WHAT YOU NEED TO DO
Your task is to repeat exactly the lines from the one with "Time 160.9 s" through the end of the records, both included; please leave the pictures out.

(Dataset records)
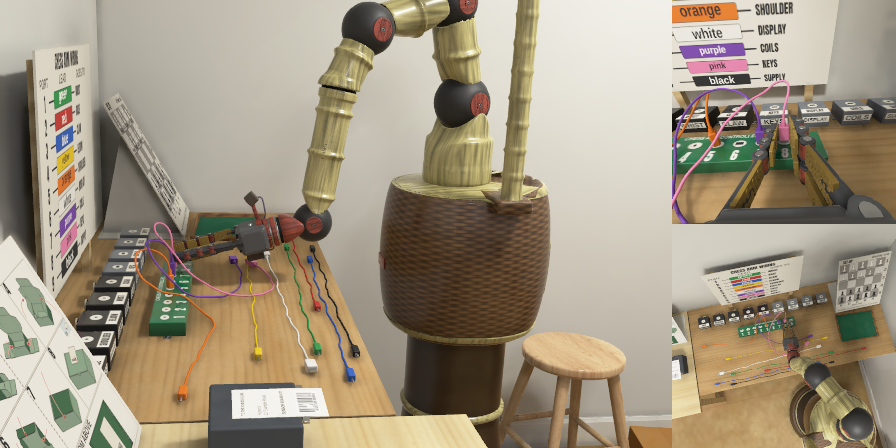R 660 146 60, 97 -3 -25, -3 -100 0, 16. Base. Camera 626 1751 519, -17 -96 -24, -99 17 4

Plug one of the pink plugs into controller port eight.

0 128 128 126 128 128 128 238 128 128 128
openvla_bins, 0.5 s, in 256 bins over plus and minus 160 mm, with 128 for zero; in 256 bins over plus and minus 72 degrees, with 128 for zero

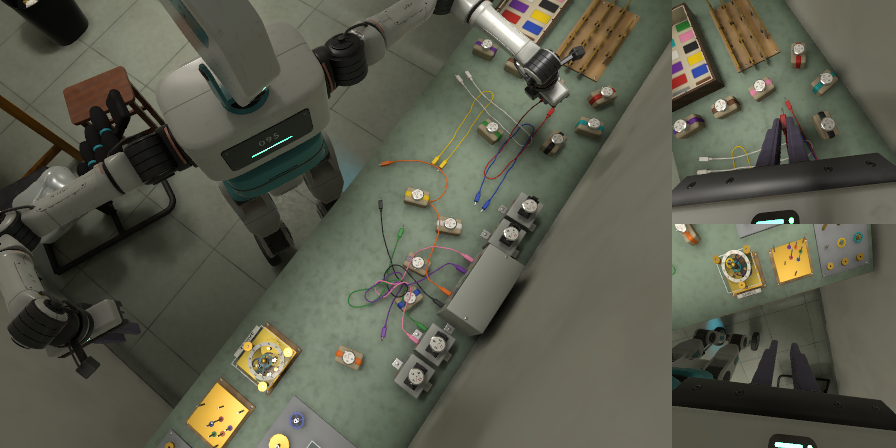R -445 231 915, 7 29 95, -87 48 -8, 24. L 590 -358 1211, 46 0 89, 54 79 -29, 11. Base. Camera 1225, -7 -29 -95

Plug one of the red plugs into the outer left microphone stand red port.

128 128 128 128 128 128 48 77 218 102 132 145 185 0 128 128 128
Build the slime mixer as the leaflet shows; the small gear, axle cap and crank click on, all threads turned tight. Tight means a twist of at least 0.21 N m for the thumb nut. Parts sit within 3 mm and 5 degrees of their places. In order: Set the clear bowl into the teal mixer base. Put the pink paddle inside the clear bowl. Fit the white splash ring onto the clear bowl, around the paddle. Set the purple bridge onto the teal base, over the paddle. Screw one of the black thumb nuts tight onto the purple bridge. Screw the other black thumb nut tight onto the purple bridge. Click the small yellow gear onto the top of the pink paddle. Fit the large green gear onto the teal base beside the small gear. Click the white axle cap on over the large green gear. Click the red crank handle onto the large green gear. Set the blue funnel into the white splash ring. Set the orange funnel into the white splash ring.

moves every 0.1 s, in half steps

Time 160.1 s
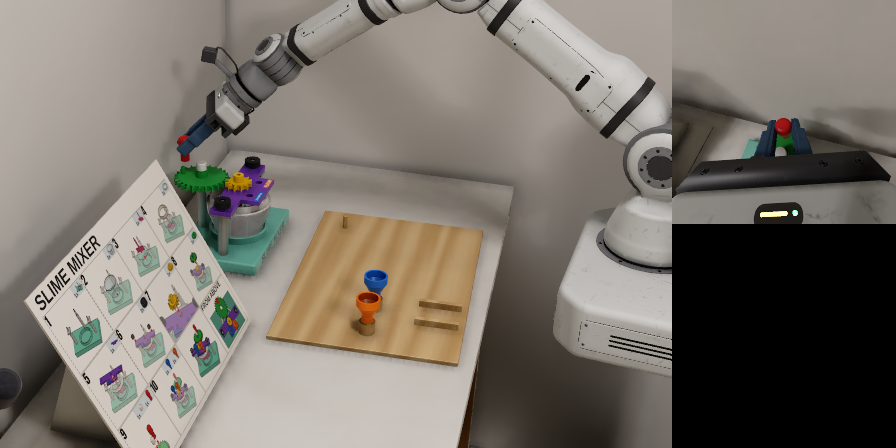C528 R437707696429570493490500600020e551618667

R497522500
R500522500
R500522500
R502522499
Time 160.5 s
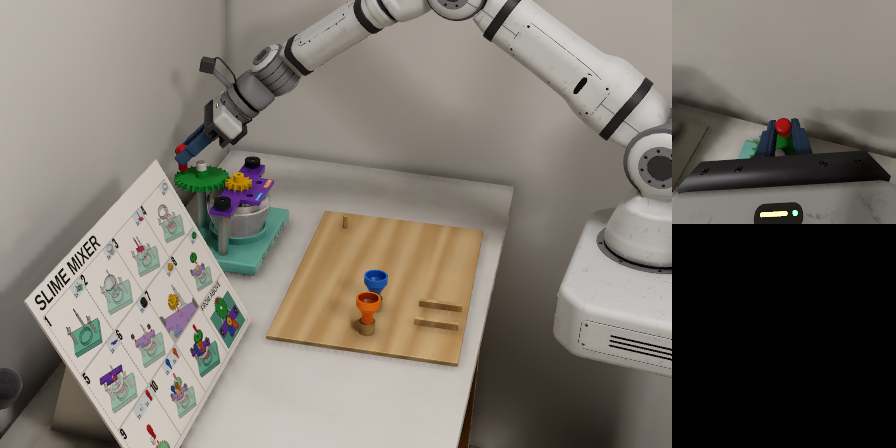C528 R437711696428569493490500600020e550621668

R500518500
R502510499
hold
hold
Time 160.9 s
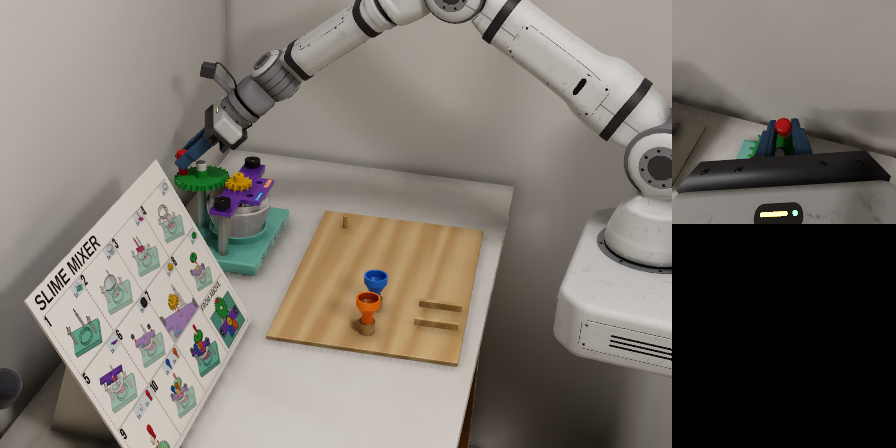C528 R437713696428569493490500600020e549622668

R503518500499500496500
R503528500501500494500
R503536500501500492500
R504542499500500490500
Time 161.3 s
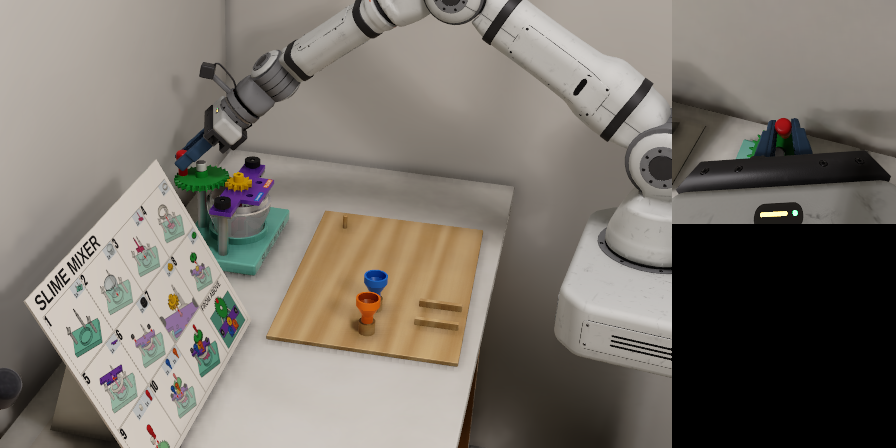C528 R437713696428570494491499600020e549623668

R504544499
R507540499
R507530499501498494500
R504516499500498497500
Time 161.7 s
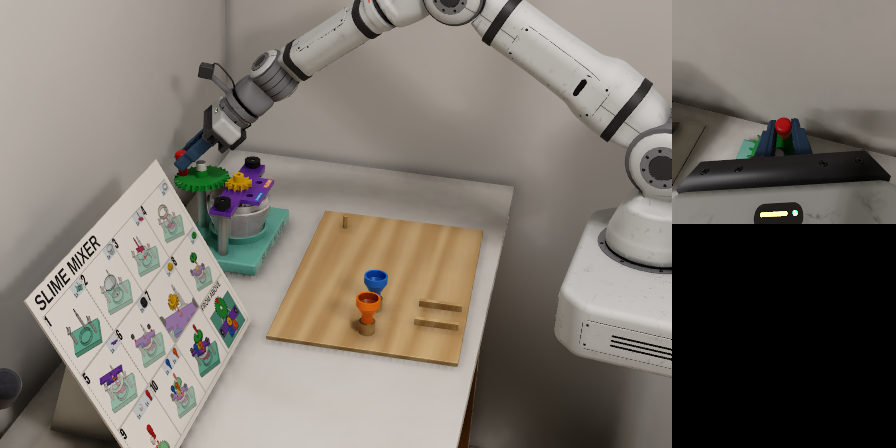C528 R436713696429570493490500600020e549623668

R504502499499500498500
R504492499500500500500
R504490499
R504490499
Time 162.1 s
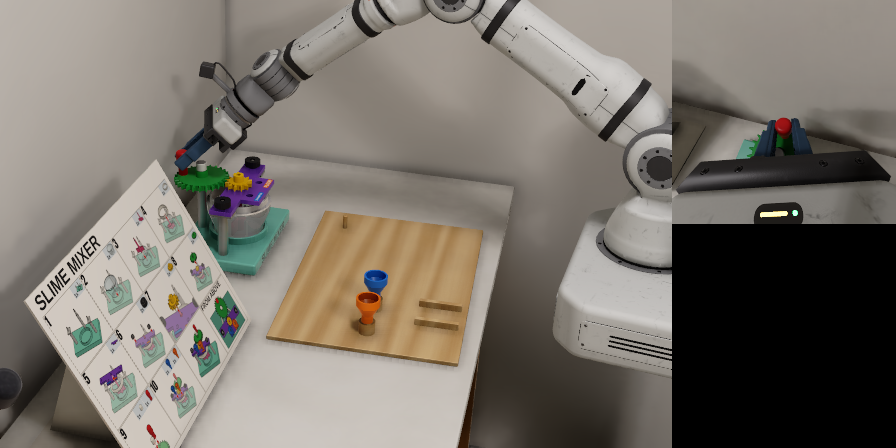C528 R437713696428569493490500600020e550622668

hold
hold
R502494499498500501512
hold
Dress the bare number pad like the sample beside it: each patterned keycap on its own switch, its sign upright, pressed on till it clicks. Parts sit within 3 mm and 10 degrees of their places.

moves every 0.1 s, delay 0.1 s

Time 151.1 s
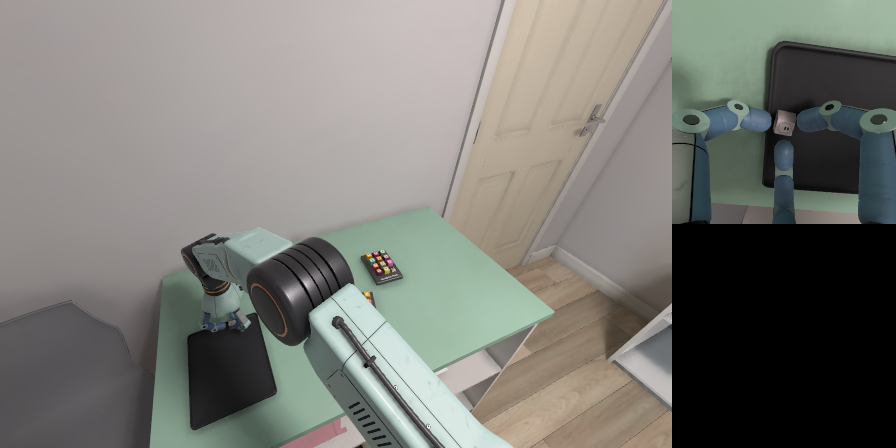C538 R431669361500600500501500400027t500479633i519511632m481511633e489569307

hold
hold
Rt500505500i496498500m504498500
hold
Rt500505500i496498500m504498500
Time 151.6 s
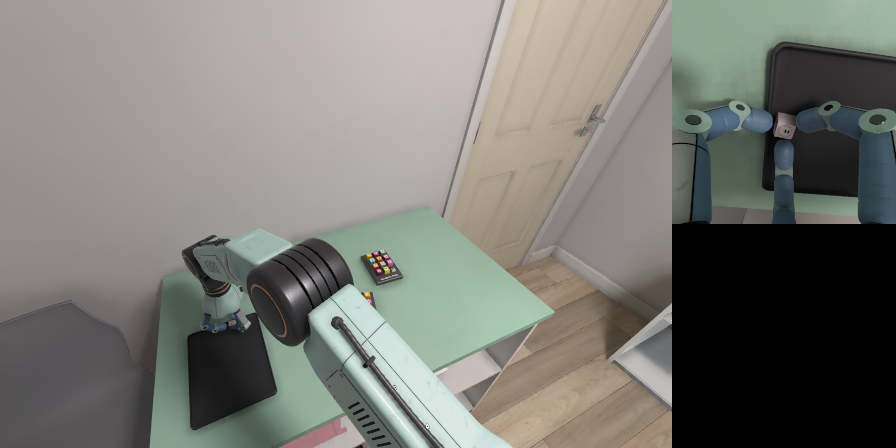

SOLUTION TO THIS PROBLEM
Time 160.9 s
C528 R437713696428569493490500600020e549622668

R503518500499500496500
R503528500501500494500
R503536500501500492500
R504542499500500490500
Time 161.3 s
C528 R437713696428570494491499600020e549623668

R504544499
R507540499
R507530499501498494500
R504516499500498497500
Time 161.7 s
C528 R436713696429570493490500600020e549623668

R504502499499500498500
R504492499500500500500
R504490499
R504490499
Time 162.1 s
C528 R437713696428569493490500600020e550622668

hold
hold
R502494499498500501512
hold
Dress the bare number pad like the sample beside it: each patterned keycap on its own switch, its sign upright, pressed on till it clicks. Parts sit within 3 mm and 10 degrees of their places.

moves every 0.1 s, delay 0.1 s

Time 151.1 s
C538 R431669361500600500501500400027t500479633i519511632m481511633e489569307

hold
hold
Rt500505500i496498500m504498500
hold
Rt500505500i496498500m504498500
Time 151.6 s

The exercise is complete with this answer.